In the present study, no patients suffered postoperative complications, such as nerve injury or hematoma. Although the GSV from the groin to the ankle was incompetent, stripping or endovenous ablation was performed only to the level of the knee to prevent nerve injury. In cases involving the SSV, stripping or endovenous ablation was performed after meticulous ultrasound-guided mapping of the distance between the SSV and the sural nerve. For prevention of hematoma formation along the strip-tract, stripping was preceded by a perivenous injection of a cold tumescent solution that included epinephrine, and compression was done for about 2 minutes after stripping.

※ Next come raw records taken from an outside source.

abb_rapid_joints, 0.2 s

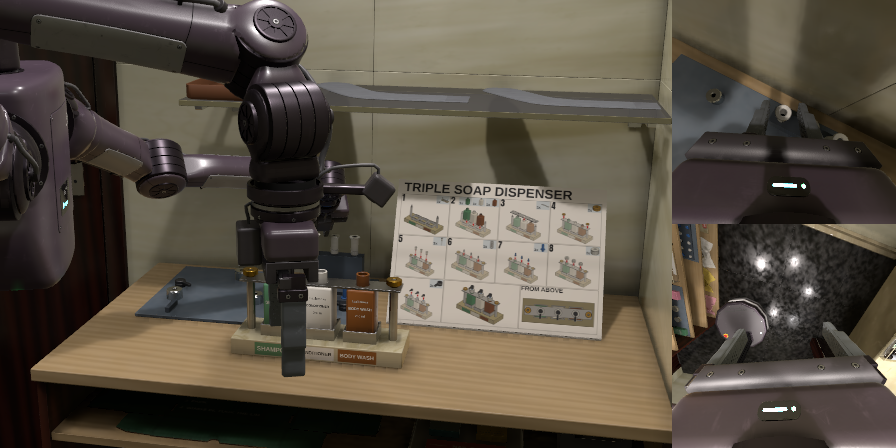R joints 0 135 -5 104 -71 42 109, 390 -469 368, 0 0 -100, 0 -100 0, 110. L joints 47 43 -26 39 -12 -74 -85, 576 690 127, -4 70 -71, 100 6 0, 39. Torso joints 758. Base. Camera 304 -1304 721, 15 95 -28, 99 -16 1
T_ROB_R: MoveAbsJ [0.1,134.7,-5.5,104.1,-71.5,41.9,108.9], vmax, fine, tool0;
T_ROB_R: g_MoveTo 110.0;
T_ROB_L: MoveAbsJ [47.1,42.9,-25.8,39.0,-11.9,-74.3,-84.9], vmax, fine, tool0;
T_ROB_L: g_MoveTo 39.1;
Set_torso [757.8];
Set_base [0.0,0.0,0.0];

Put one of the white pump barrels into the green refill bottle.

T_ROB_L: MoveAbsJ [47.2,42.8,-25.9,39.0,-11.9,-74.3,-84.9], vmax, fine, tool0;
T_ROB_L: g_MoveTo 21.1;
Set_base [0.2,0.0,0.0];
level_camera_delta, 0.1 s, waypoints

In this study, the VCSS and AVVQ improved significantly after invasive treatment, irrespective of treatment type; early invasive treatment of incompetent saphenous veins in patients with limbs with CEAP C0-C1 CVD could benefit the quality of life by the improvement of venous hemodynamics.
Furthermore, phlebectomy is performed through the skin opening made by 18 gauge needle puncture and suturing is not necessary for phlebectomy wound. Therefore esthetical satisfaction also seems to be reflected in the postoperative AVVQ scores. This study has some limitations. It was a retrospective study with a small number of patients. To validate the efficacy of invasive treatment for incompetent saphenous veins in limbs with CEAP C0-C1 CVD, a prospective, randomized, comparative study is necessary, with a control group of conservative management.
In conclusion, the present study demonstrated that quality of life improved after treatment of incompetent saphenous veins in patients with symptomatic CEAP C0-C1 CVD, regardless of treatment type.
The author declares no potential conflict of interest.